Saturday, January 17, 2009

tragedies

http://memory-alpha.org/en/wiki/Lower_Decks_(episode)

[nerd hat]

In this episode of TNG, a junior officer who's had some trouble with the concept of being a Starfleet officer (she feels that the Fleet has been unjust to her in various ways, troubles with authority, etc) is sent on a dangerous mission. Part of this involves being sent back to the Enterprise aboard a tiny life capsule; there's a good chance that she'll be killed. As it happens, she is.

[/nerd hat]

When I saw this episode, I was struck by the question: is her death a tragedy? I guess the answer is: it depends. If, during that long dark journey, she was alone and terrified, quaking in fear of her death - that would be a tragedy. But if she were okay with things - if she really accepted the consequences of her decision (she volunteered for this mission) - and thus the chance of her death - then from that perspective her death is not such a tragedy. (On the other hand, it would perhaps be a great loss to the rest of us if we were to lose such a person - the world perhaps needs more such people. This is a paradox*).

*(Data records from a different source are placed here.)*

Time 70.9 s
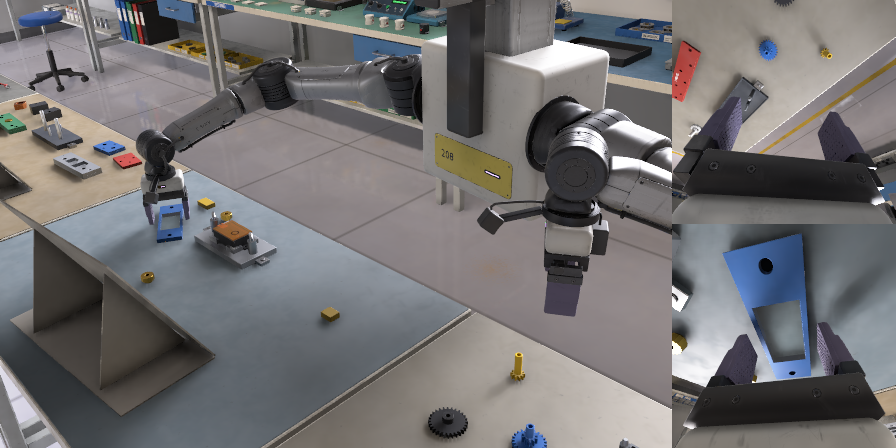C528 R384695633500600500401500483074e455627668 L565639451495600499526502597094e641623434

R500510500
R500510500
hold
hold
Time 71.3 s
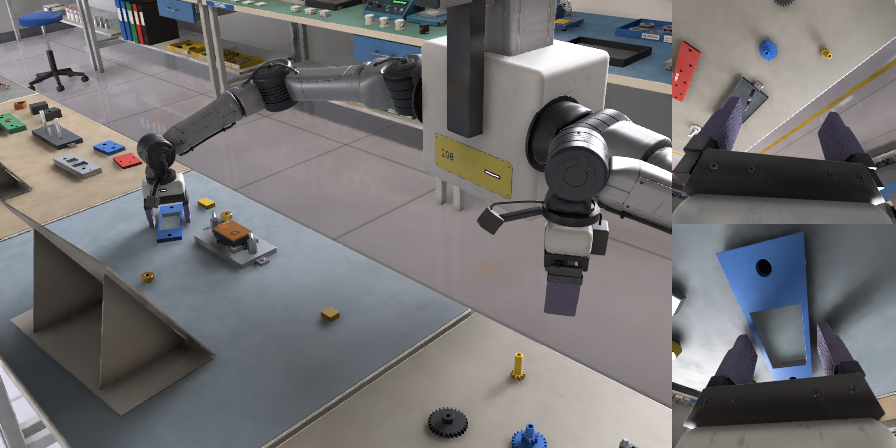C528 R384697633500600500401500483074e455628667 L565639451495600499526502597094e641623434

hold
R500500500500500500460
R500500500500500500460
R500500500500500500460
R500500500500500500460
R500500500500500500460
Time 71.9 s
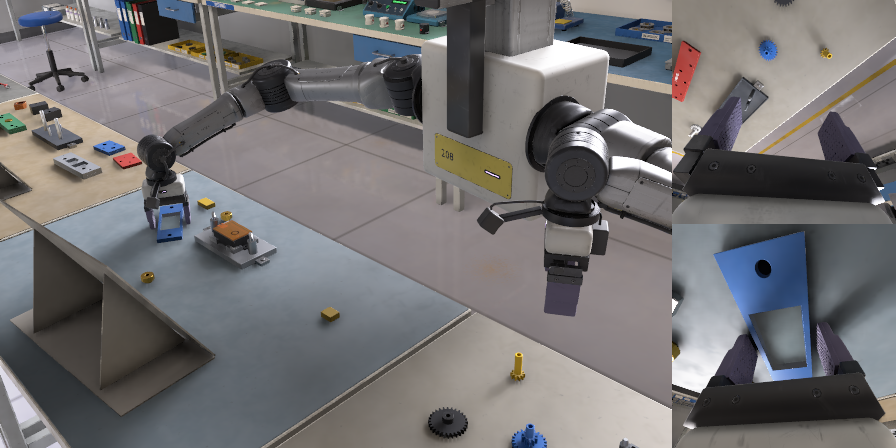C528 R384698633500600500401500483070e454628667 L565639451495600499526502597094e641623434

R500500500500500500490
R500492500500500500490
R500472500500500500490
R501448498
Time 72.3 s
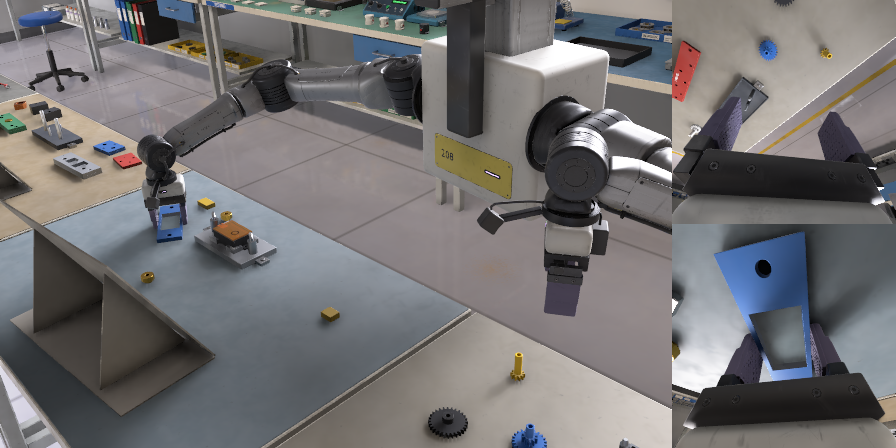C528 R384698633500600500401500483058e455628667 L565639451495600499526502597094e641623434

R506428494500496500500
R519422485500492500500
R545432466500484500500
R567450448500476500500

It is these thoughts that led me to think of a myth, of sorts. (I'm into created mythologies). While Sito was taking that long dark trip, maybe she had the chance to talk to someone - someone who helped her accept the possibility of her own death, and be okay with that, so that when she died, she was not afraid. The myth is that everyone, before they die, has that chance - to talk with someone (in the myth, one particular person) until they can accept the contingency and finitude of life. (I think Nietzsche might say: until they learn to love fate).

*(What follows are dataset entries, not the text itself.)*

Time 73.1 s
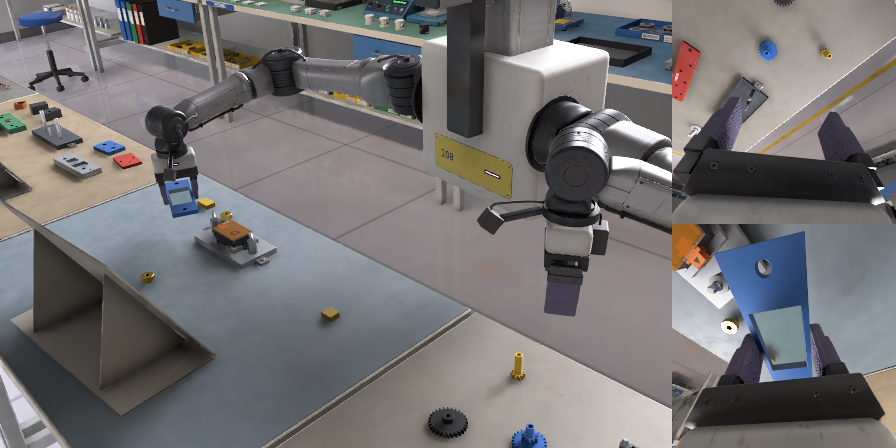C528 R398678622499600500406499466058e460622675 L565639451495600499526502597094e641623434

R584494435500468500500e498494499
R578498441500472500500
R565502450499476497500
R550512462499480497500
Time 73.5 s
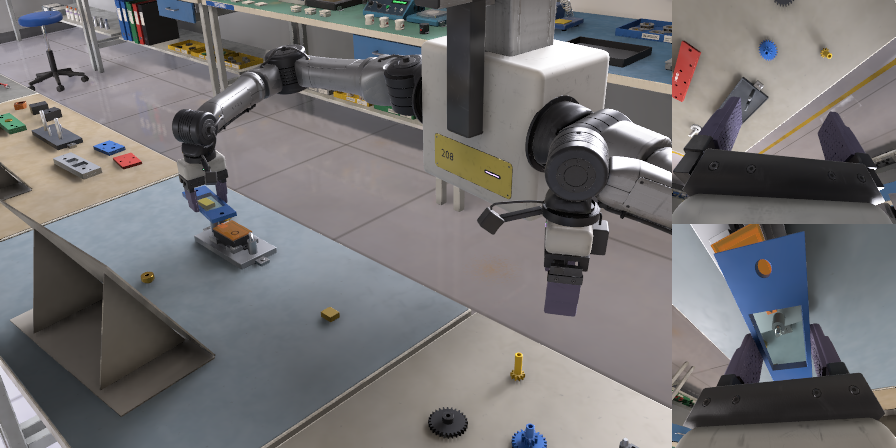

This myth has a dark version. In this version of the myth, everyone talks to someone - but this conversation is not about acceptance; it's about - let's say the realization of the unalterability of sin. I say "let's say" because this pair of myths have an interesting feature: only one of them can actually make sense. It's meant to be a conversation, one that enables the dying individual to see a truth - not a coercive process meant to bring them to believe something, by any means necessary. And only one of these two opposing visions of the world can be true. The question is: which? (If you want a good fictional exposition of the dark myth, go watch Hard Candy).

* The paradox is, I think, only apparent; but it's important and revealing to figure out how it is resolved - to see how these two perspectives on death interact. Part of this, I think, involves seeing why the fact that deaths are (in some cases) no tragedy does not make it okay to kill people. I think that this involves understanding that the business of human life is action: we do the best we can, but what happens, happens; it is the past, and our actions all concern the future.